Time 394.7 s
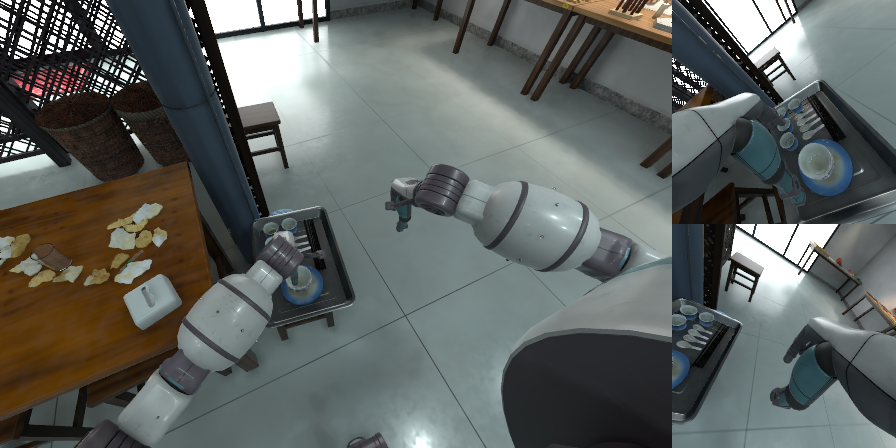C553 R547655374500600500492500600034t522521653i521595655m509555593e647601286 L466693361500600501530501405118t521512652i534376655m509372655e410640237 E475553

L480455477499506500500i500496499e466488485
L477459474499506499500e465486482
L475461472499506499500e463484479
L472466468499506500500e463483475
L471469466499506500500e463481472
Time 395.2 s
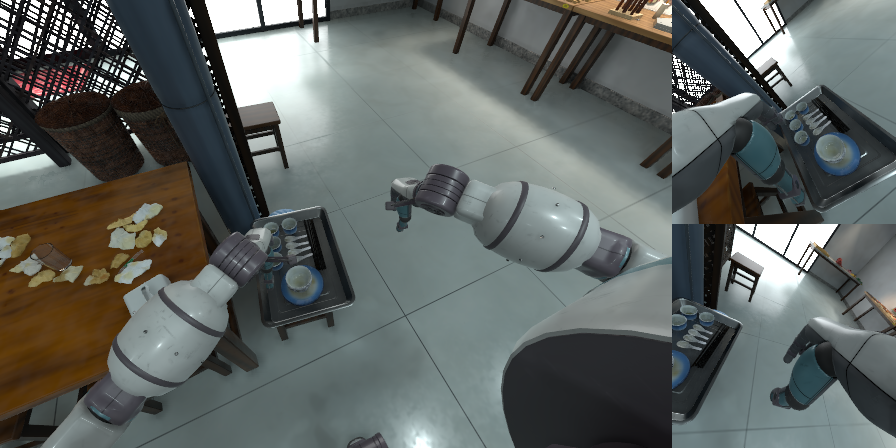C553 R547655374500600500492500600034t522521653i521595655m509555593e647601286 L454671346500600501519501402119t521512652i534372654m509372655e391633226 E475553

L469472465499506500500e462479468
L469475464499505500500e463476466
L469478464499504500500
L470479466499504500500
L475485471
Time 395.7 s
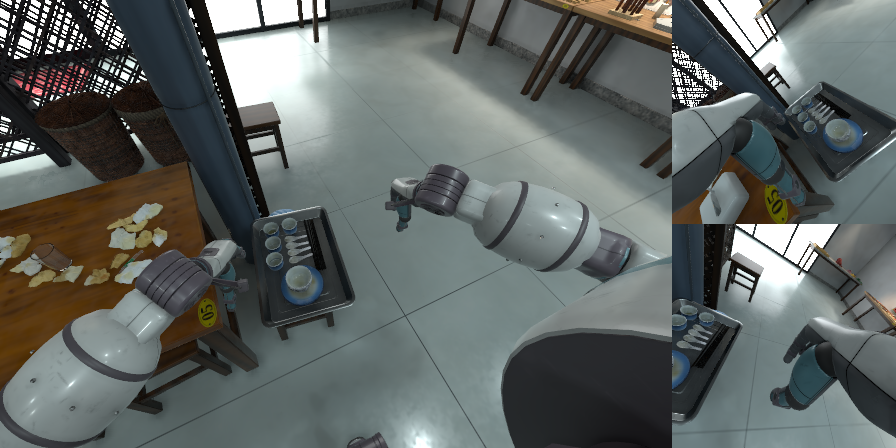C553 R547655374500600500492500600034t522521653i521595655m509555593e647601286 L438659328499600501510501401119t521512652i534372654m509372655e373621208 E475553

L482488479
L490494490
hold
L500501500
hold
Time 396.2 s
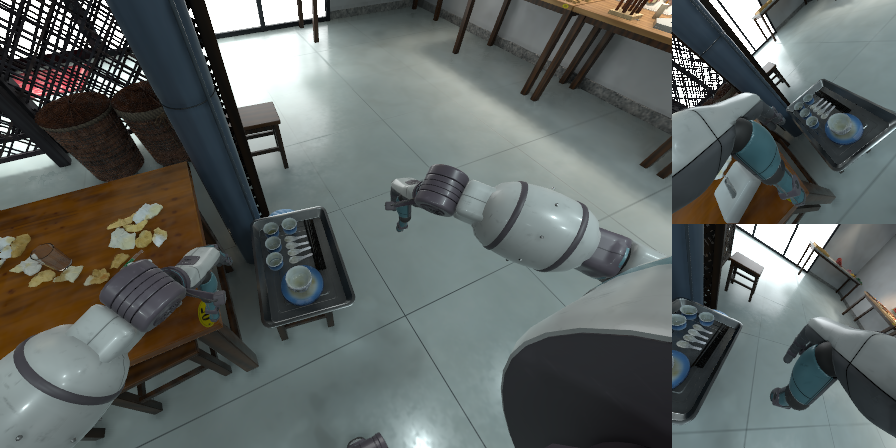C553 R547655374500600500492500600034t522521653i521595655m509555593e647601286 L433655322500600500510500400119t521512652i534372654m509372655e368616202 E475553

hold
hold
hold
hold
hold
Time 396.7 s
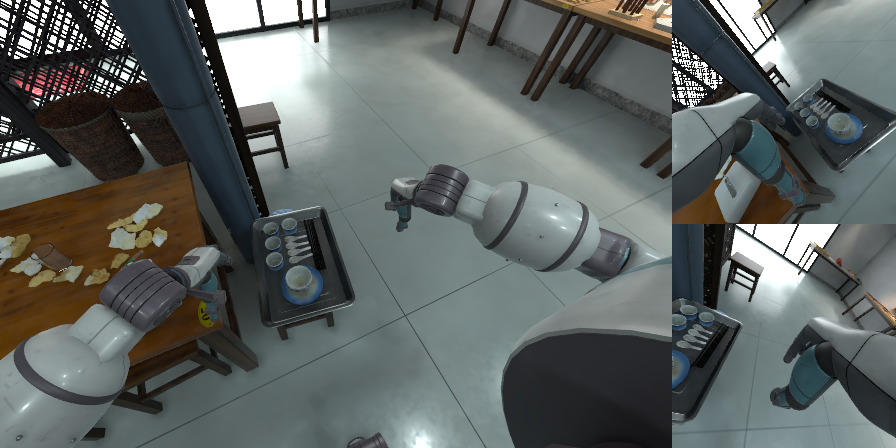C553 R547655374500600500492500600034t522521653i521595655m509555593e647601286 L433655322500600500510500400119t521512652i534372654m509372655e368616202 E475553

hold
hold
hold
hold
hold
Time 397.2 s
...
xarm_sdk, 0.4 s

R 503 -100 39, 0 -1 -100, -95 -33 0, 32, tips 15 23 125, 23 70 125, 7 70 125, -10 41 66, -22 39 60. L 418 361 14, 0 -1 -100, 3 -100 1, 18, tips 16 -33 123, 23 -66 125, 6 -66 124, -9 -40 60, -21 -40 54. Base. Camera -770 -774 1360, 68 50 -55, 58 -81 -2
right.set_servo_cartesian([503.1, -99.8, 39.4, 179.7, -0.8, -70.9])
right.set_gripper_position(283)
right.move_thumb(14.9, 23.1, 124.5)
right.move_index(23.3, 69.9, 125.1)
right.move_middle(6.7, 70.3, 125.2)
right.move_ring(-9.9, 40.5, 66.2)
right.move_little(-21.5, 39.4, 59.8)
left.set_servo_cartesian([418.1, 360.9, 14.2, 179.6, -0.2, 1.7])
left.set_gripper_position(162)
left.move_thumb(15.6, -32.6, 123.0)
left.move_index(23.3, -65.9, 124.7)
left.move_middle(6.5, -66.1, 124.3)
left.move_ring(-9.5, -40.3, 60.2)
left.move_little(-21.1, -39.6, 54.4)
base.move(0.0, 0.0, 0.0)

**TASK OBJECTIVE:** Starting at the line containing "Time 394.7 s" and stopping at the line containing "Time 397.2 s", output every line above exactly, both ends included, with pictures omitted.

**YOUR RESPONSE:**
Time 394.7 s
C553 R547655374500600500492500600034t522521653i521595655m509555593e647601286 L466693361500600501530501405118t521512652i534376655m509372655e410640237 E475553

L480455477499506500500i500496499e466488485
L477459474499506499500e465486482
L475461472499506499500e463484479
L472466468499506500500e463483475
L471469466499506500500e463481472
Time 395.2 s
C553 R547655374500600500492500600034t522521653i521595655m509555593e647601286 L454671346500600501519501402119t521512652i534372654m509372655e391633226 E475553

L469472465499506500500e462479468
L469475464499505500500e463476466
L469478464499504500500
L470479466499504500500
L475485471
Time 395.7 s
C553 R547655374500600500492500600034t522521653i521595655m509555593e647601286 L438659328499600501510501401119t521512652i534372654m509372655e373621208 E475553

L482488479
L490494490
hold
L500501500
hold
Time 396.2 s
C553 R547655374500600500492500600034t522521653i521595655m509555593e647601286 L433655322500600500510500400119t521512652i534372654m509372655e368616202 E475553

hold
hold
hold
hold
hold
Time 396.7 s
C553 R547655374500600500492500600034t522521653i521595655m509555593e647601286 L433655322500600500510500400119t521512652i534372654m509372655e368616202 E475553

hold
hold
hold
hold
hold
Time 397.2 s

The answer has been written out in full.